Donate

The Value of Modesty

Is modesty a lost virtue? Can it be regained?
By Wayne Jackson | Christian Courier

No narration available

Louis L’Amour was a premier novelist. His fascinating stories of the old west have been bestsellers.

L’Amour had a vast personal library dealing with American frontier lore. He was meticulous in producing works that are fastidiously accurate in terms of the culture of the 1800s.

Some years ago a national magazine published an article by L’Amour that addressed how women were viewed in the Old West. He observed that almost uniformly, they were treated with great respect even by the roughest of men.

He noted that, as a rule, females could travel alone hundreds of miles by stagecoach and feel quite secure, because men regarded them so highly and were extremely protective of the fairer sex.

Those days are gone and have been for quite a while.

Now, a woman can hardly walk unescorted down a crowded street without being verbally assaulted or in some fashion sexually harassed. Most men in large cities don’t want their wives driving alone at night.

One recent author believes she knows, at least in part, one cause for this dramatic shift in attitude toward women. She says it involves the “loss of modesty.”

Modesty Abandoned

Wendy Shalit, a young Jewish writer, created a considerable stir in the media with the publication of her book, A Return to Modesty: Discovering the Lost Virtue.

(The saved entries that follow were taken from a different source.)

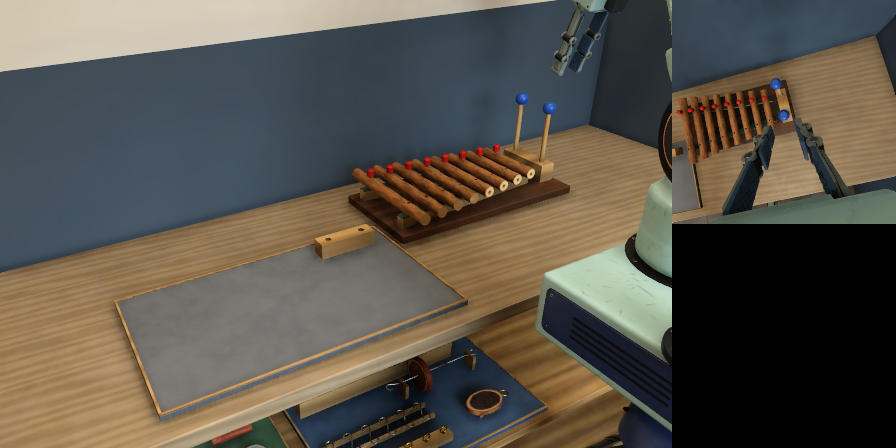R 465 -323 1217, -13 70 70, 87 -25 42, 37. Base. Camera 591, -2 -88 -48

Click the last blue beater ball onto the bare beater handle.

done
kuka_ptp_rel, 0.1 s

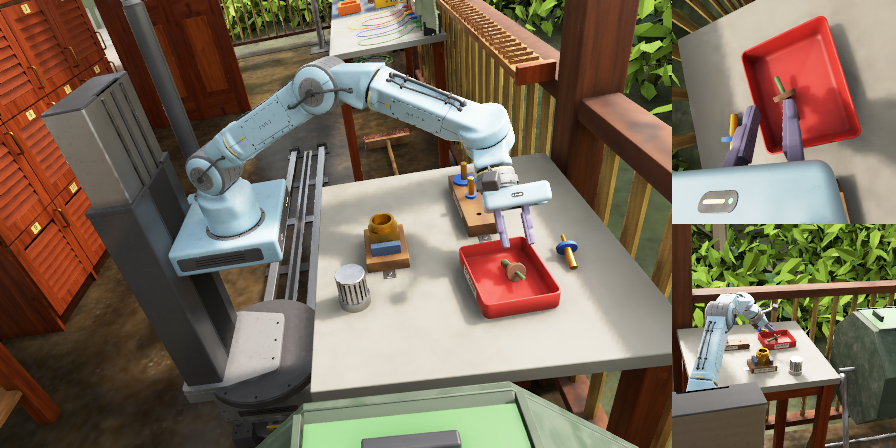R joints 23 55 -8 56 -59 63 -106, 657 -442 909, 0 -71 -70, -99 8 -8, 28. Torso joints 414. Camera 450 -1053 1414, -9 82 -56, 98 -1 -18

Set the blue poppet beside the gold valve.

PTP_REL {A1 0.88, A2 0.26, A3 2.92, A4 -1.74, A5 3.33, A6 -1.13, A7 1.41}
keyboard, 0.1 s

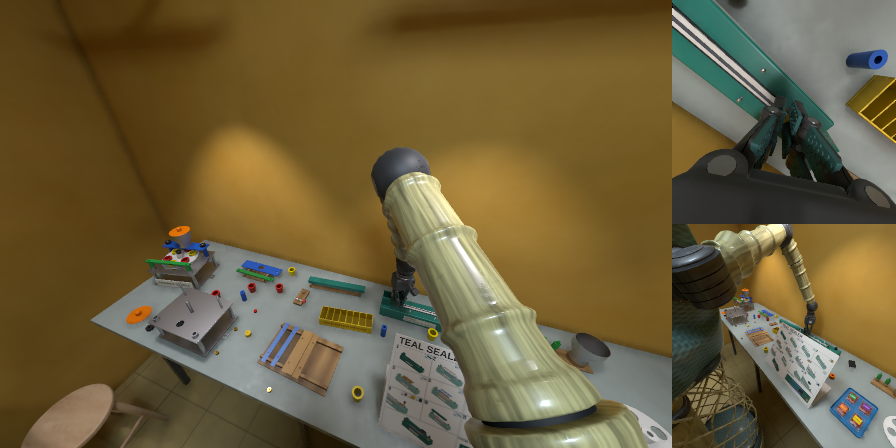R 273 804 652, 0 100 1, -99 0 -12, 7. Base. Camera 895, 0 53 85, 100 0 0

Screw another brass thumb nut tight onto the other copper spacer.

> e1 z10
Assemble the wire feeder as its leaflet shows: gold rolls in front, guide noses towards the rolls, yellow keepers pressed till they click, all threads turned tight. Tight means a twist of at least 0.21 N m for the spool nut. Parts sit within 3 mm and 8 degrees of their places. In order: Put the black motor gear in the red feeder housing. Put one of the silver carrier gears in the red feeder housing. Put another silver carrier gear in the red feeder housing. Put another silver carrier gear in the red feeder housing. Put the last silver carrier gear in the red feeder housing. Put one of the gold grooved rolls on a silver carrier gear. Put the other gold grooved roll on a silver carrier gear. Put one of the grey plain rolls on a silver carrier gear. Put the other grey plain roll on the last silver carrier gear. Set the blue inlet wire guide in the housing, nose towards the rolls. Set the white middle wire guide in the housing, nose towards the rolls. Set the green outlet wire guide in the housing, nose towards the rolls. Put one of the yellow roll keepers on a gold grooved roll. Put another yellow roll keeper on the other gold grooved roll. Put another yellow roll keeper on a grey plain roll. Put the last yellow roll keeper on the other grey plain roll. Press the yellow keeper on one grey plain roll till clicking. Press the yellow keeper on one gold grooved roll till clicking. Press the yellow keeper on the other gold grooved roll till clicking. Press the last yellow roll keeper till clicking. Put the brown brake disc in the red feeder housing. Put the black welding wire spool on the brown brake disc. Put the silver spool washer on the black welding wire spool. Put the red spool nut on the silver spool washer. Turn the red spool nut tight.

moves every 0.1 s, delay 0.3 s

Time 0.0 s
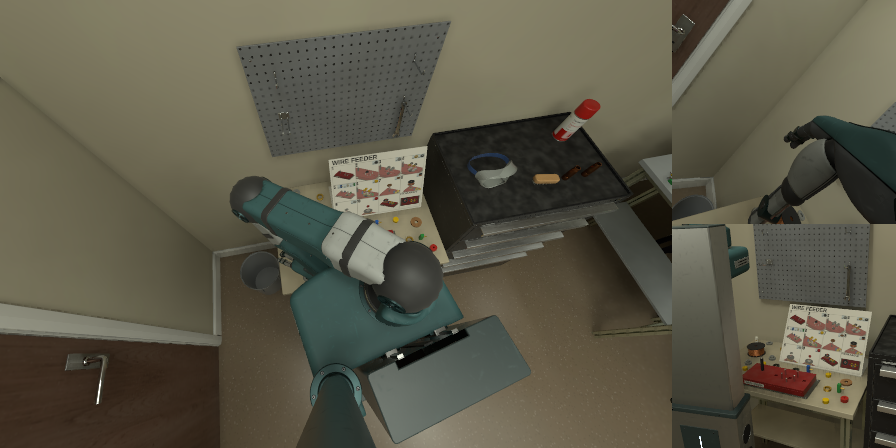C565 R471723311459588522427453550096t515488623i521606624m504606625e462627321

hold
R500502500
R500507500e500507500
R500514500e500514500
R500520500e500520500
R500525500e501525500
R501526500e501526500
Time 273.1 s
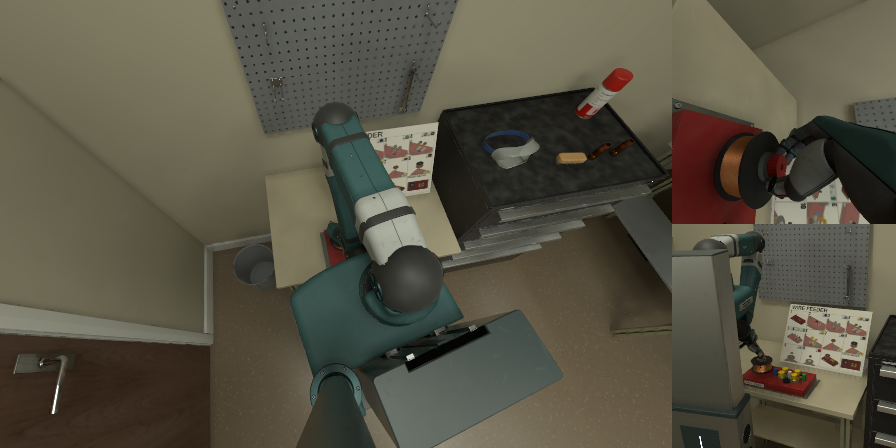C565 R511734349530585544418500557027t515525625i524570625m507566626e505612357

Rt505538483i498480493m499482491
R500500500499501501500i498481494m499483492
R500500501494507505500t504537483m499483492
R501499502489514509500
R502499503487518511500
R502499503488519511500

This volume has been hailed by some as a work that will “change society.” Others — especially feminists — vehemently denounce it. Some are even suggesting it should be banned. Libertines are always vocal against censorship except when their own ox is being gored.

Ms. Shalit says that her initial exposure to our grossly immodest culture commenced when she was in the fourth grade. She was introduced to a “sex education” course, from which her parents presently removed her. She argues that such classes should be completely abolished because they erode one’s natural sense of modesty.

She contends that modesty is an innate, psychological barrier which protects youngsters as their personalities are developing.

Later, as a student at Williams College in Massachusetts, Shalit was appalled by coed restrooms and other on-campus, sex-related problems. She wrote a piece about these practices that was eventually published in Reader’s Digest.

The thesis of A Return to Modesty is that the so-called “sexual revolution” has robbed society of many of its most valuable virtues—for one thing, a sense of self-worth.

She contends that the breakdown of modesty among young girls has led to an exploding level of promiscuity. Every single study of this moral degeneracy has revealed that “low self-esteem is correlated with early intercourse for girls.”

Shalit argues that the modern loss of modesty has spawned a host of serious problems that have robbed women of genuine happiness. She cites early feminists, like Simone de Beauvior, who believed that if women abandoned their natural instincts toward modesty, devastating consequences would eventually result.

The author unhesitatingly charges that modern feminists, together with women’s magazines, and the so-called “mental health industry,” have contributed to the numerous difficulties women now are encountering.

She cites, for example, feminists like Naomi Wolf, who has suggested that there is a “shadow slut” lurking somewhere in every woman’s personality just waiting to be liberated.

Ms. Shalit contends that modesty is not a disease of which women need to be cured! “It’s high time sexual modesty came out of the closet,” she writes. “Not only can you not get AIDS from it, not only is it morally right, but ... modesty is really much more exciting than promiscuity.”

A Return to Modesty is a valuable resource for analyzing the decline of the feminine mystique in modern society.

My own conviction is this. If many women would learn to be women again, instead of trying to emulate the conduct of crude and profane men; if they would learn to speak, dress, and act like ladies again, instead of portraying the image of foul-mouthed, street-corner prostitutes; if they would return to the biblical norm of femininity, whole new vistas would open to them, which they would discover as wonderful, exciting, and fulfilling.

Modern immodesty has not liberated women. Rather, it has enslaved them to lifestyles that have only degraded them and marred the glorious image their Creator intended them to enjoy.